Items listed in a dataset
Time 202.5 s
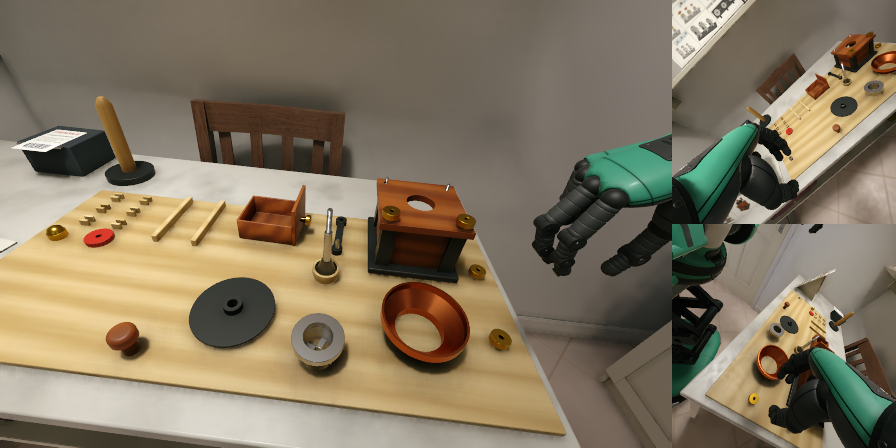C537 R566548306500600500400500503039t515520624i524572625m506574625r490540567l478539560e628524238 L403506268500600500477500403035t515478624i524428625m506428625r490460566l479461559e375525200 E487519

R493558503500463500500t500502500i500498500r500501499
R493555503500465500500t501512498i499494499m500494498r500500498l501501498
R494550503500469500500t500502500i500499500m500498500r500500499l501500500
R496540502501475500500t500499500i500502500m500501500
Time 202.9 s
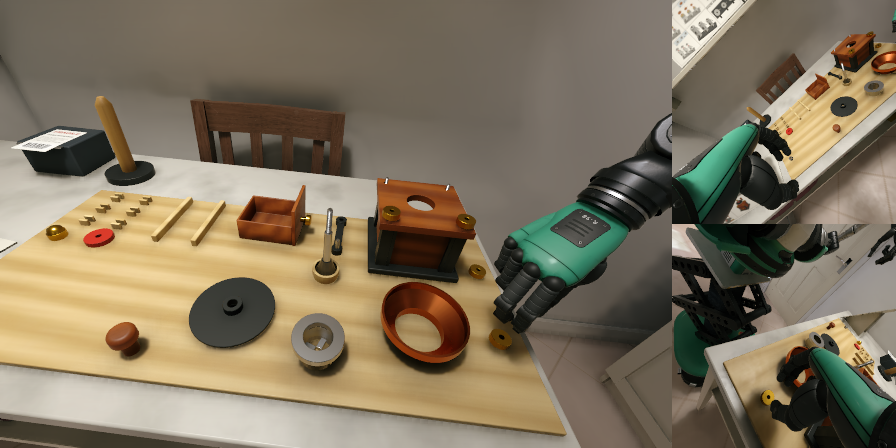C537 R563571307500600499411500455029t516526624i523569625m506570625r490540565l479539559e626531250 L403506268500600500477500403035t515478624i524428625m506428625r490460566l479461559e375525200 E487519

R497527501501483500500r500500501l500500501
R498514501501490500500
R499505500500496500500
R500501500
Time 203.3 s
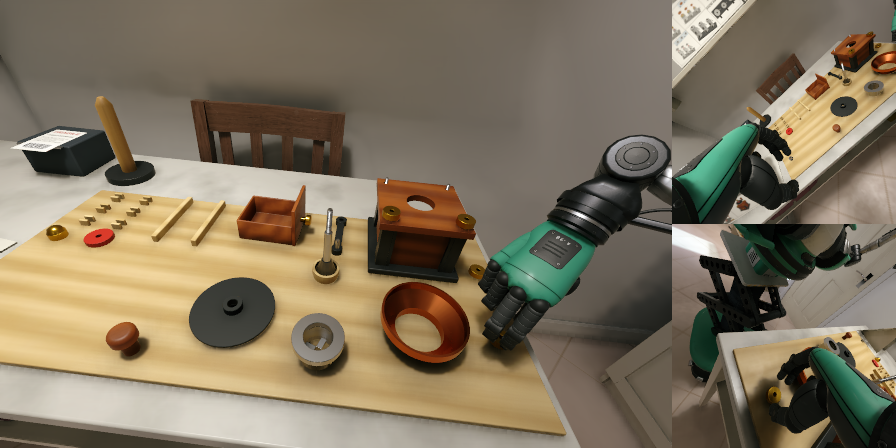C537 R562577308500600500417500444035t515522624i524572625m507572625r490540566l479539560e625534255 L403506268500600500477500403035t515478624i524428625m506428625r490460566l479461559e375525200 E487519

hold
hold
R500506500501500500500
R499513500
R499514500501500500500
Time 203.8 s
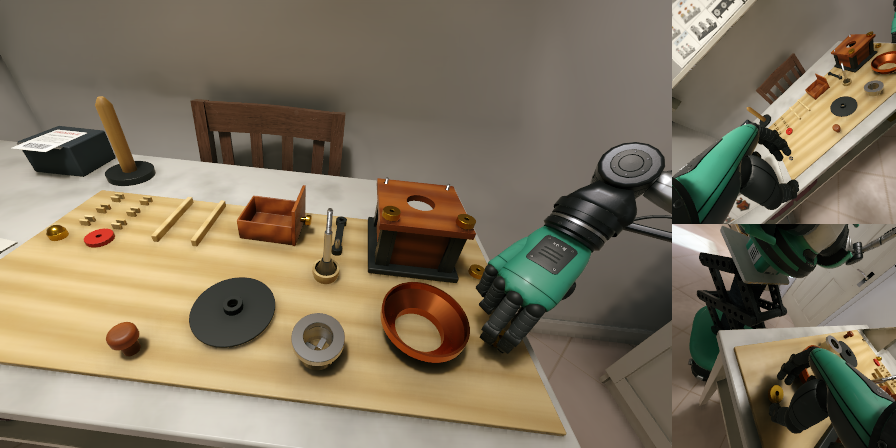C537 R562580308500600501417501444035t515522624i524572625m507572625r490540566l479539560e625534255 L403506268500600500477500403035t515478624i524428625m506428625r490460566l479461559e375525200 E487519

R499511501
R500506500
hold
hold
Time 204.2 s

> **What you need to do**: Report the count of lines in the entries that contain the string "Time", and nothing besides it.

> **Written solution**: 5